The Empire Manufacturing Index, a measure of activity in the New York region, surged to 43.0 in July from 17.4 in June, and well above forecasts of a slight increase to 18.0. A reading above zero denotes growth. The index hit a record high as new orders more than doubled m/m, employment growth accelerated solidly, and inventories jumped back into expansion territory. Prices paid dipped but remained solidly in growth territory.
The Philly Fed Manufacturing Business Outlook Index declined but remained solidly in expansion territory (a reading above zero) for July. The index decreased to 21.9 versus estimates of a dip to 28.0 from June’s 30.7 level. Growth in new orders and shipments decelerated, along with employment, but all these remained comfortably in expansion territory. Prices paid slowed noticeably but continued to suggest elevated pricing pressures.
The Federal Reserve’s report on industrial production showed a 0.4% m/m gain in June, below estimates of a 0.6% increase, and versus May’s downwardly revised 0.7% rise. Manufacturing output dipped but mining and utilities production both rose solidly. Capacity utilization increased to 75.4% versus forecasts calling for a gain to 75.6% from the prior month’s downwardly-revised 75.1% rate. Capacity utilization is 4.2 percentage points below its long-run average.

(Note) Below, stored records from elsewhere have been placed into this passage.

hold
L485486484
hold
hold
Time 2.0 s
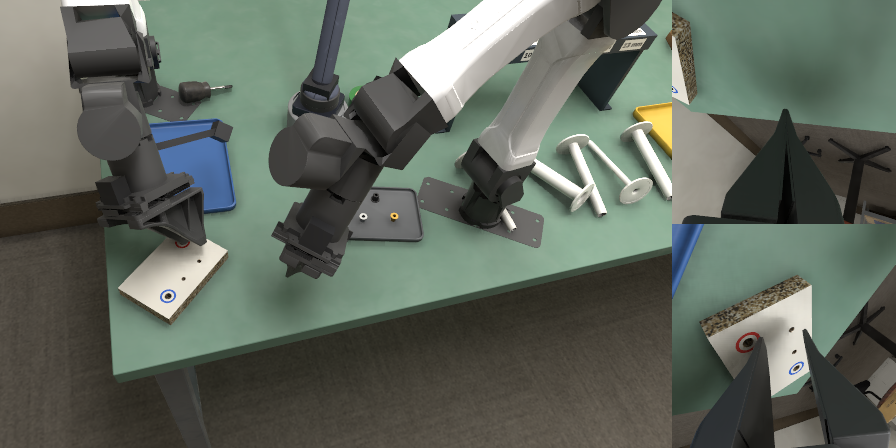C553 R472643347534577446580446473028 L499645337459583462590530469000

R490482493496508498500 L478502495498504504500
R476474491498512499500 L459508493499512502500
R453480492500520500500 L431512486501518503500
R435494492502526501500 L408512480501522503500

Finally, Fed Chairman Jerome Powell concluded his two-day semi-annual Congressional monetary policy testimony before the Senate Banking Committee today. His prepared remarks were similar to what he told the House yesterday that inflation has increased “noticeably” and will likely remain elevated in coming months before moderating. Powell also said the Central Bank continues to expect that it will be appropriate to maintain the current target range for the federal funds rate until labor market conditions have reached levels consistent with its assessment of maximum employment and inflation has risen to 2% and is on track to moderately exceed 2% for some time.
“As always, in assessing the appropriate stance of monetary policy, we will continue to monitor the implications of incoming information for the economic outlook and would be prepared to adjust the stance of monetary policy as appropriate if we saw signs that the path of inflation or longer-term inflation expectations were moving materially and persistently beyond levels consistent with our goal,” the Chairman said. Powell added that it is continuing to increase its holdings of Treasury securities and agency mortgage-backed securities at least at their current pace until substantial further progress has been made toward its maximum-employment and price-stability goals. He stressed that these purchases have materially eased financial conditions and are providing substantial support to the economy. However, during today’s Q&A session, Powell noted that although the Fed is in active consideration of tapering, the bar to begin reining in monthly asset purchases is still a ways off.
Treasuries finished higher, adding to a recent rally that has applied noticeable downside pressure on yields. The yield on the 2-year note was flat at 0.22%, while the yields on the 10-year note and the 30-year bond fell 5 basis points (bps) to 1.30% and 1.92%, respectively.